Most people, including most Less Wrongers (and me), aren’t already famous enough to be paid attention to by default. As far as I know, out of the top 10 karma scorers on Less Wrong today, only Eliezer is. And if you aren’t already famous, if you try to (say) start a web business for six months and fail, few people will notice, and even fewer will remember for any length of time. So, if you try a bunch of projects in succession, the net sum is likely to be positive, even if most of the projects are failures. It also follows that, all else being equal, one should try to do more projects rather than fewer projects, because the expected utility of an additional project (even one likely to fail!) is still probably positive.
How should one go about doing that? There’s (supposedly) a Chinese saying about how opportunity is always knocking, but only some people are able to hear it. I think this is a bad metaphor (although not completely inaccurate), because knocking implies something loud and forceful; a knock is something that makes you stop what you’re doing, and pay attention to the interruption. This is, as far as I can tell, the complete opposite of the truth. Finding real opportunity, in my experience, is more like fishing. You sit there, and wait, and watch things happen; then, from out of the distance, something approaches. But it won’t demand your attention or interrupt what you’re doing, and it’s probably not going to bite on its own. You have to make an effort to notice it, and then take action yourself to lure it in.
There are a large number of goals that are useful for just about anything. These include things like money, power, friends, skill, toughness, experience, and so forth. These goals are sufficiently broad that there are always little opportunities, floating by on the wind, that can help fulfill them. An email from a stranger, asking for help on a project.
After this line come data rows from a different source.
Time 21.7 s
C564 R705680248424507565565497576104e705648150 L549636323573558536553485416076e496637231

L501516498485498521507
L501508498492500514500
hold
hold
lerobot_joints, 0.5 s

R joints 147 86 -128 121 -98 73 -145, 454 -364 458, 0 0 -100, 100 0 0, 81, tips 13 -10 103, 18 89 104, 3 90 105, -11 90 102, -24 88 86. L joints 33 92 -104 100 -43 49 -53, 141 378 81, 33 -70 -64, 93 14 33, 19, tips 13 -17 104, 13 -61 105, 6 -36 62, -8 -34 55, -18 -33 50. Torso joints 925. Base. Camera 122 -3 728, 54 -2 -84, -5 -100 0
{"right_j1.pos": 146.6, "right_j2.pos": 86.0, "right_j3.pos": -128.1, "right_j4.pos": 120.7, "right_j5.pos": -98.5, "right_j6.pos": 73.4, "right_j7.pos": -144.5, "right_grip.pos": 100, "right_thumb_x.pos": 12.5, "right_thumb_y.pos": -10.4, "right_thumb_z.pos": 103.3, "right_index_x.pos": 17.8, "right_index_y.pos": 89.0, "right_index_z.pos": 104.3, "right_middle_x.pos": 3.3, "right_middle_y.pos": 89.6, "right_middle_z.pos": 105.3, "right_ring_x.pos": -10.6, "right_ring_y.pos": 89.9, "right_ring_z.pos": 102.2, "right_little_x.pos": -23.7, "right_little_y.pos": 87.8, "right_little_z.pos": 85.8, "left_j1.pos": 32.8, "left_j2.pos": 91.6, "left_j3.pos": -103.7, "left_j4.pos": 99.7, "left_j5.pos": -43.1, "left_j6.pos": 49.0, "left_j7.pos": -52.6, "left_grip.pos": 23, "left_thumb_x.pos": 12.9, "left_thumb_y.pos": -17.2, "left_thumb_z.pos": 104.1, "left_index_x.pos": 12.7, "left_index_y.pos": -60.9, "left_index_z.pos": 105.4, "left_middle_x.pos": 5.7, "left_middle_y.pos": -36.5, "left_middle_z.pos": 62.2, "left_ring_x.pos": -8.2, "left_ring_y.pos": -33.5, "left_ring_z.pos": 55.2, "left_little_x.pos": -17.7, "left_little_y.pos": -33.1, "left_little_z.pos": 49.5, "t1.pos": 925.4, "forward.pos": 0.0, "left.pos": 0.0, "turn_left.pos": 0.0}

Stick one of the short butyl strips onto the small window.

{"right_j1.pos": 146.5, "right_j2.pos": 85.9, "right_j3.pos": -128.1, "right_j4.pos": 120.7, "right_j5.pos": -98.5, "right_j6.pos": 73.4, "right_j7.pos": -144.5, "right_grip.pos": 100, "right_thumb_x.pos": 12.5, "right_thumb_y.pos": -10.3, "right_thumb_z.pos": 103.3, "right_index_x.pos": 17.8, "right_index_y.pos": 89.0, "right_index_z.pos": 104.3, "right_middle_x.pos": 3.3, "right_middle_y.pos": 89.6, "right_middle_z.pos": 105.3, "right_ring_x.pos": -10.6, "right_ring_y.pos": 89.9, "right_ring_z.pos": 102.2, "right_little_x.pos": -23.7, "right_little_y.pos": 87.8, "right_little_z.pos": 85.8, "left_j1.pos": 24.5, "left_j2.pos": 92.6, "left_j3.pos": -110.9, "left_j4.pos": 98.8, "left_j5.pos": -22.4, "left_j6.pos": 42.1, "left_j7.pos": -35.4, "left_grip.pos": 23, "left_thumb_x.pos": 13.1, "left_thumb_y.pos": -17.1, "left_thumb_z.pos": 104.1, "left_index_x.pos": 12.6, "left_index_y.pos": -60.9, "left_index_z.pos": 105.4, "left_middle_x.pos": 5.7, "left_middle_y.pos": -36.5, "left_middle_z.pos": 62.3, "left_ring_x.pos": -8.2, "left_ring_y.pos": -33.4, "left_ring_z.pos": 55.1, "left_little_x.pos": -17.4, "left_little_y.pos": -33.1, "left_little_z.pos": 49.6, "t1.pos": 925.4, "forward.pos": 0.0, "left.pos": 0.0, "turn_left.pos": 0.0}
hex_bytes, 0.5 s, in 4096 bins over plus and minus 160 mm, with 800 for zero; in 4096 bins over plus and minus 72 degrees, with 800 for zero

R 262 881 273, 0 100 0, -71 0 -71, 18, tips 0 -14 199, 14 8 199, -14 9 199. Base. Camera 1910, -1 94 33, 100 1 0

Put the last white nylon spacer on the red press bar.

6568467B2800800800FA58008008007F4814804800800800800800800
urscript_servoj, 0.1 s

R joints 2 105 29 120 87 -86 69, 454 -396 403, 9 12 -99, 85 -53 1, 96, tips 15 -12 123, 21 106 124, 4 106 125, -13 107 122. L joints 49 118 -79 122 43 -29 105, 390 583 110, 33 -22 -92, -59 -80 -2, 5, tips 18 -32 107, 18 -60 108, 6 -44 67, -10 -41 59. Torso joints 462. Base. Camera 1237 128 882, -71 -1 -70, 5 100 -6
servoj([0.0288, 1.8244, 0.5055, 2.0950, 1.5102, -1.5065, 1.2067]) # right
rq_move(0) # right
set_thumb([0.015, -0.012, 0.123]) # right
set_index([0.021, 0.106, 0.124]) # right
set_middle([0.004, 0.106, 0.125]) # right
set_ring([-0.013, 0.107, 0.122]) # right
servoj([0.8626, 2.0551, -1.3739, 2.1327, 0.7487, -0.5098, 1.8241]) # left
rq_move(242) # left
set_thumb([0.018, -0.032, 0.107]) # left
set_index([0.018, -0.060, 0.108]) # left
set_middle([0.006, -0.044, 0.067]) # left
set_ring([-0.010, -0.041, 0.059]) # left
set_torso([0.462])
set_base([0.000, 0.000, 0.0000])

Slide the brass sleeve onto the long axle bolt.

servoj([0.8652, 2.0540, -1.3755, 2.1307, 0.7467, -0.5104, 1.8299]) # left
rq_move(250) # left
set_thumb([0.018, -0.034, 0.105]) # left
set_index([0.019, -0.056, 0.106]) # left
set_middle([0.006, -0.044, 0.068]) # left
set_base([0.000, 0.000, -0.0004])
A poster about participating in an economics study. A chance to volunteer somewhere. An ad for a job in your field.
If these things look like they might be useful, do them! Carpe diem — seize the day, seize the moment, seize the opportunity. Don’t let the opportunity disappear back into the ether. Grab it, hold on to it, and only let it back if you’ve investigated it and you know it’s a dud (which is different from the intuitive guesstimate that “it probably won’t amount to anything”).
One of people’s main objections, I suspect, is that seizing the day demands resources — investments of time, money, energy. This, of course, is true. But ask the question: are these resources being used for anything? Are you doing something instead of nothing with the resources you have? (“Something” certainly includes things like vacations and fun, if vacations and fun would genuinely be useful, and new kinds of fun usually are.) If not, why not seize the day, and do something with your spare three hours? Why let opportunity go to waste?
A corollary to this is: if you are busy seizing opportunity on a regular basis, don’t feel too bad about any single, missed chance, or any one thing that you made a mistake on. More chances will come along; they always do. The phrase “once in a lifetime opportunity”, as far as I can tell, is hogwash. And the opportunities that come later will probably be comparable in importance to the one you lost earlier. Exceptional things, by definition, are rare; most of the time, the importance of the missed opportunity will be about average.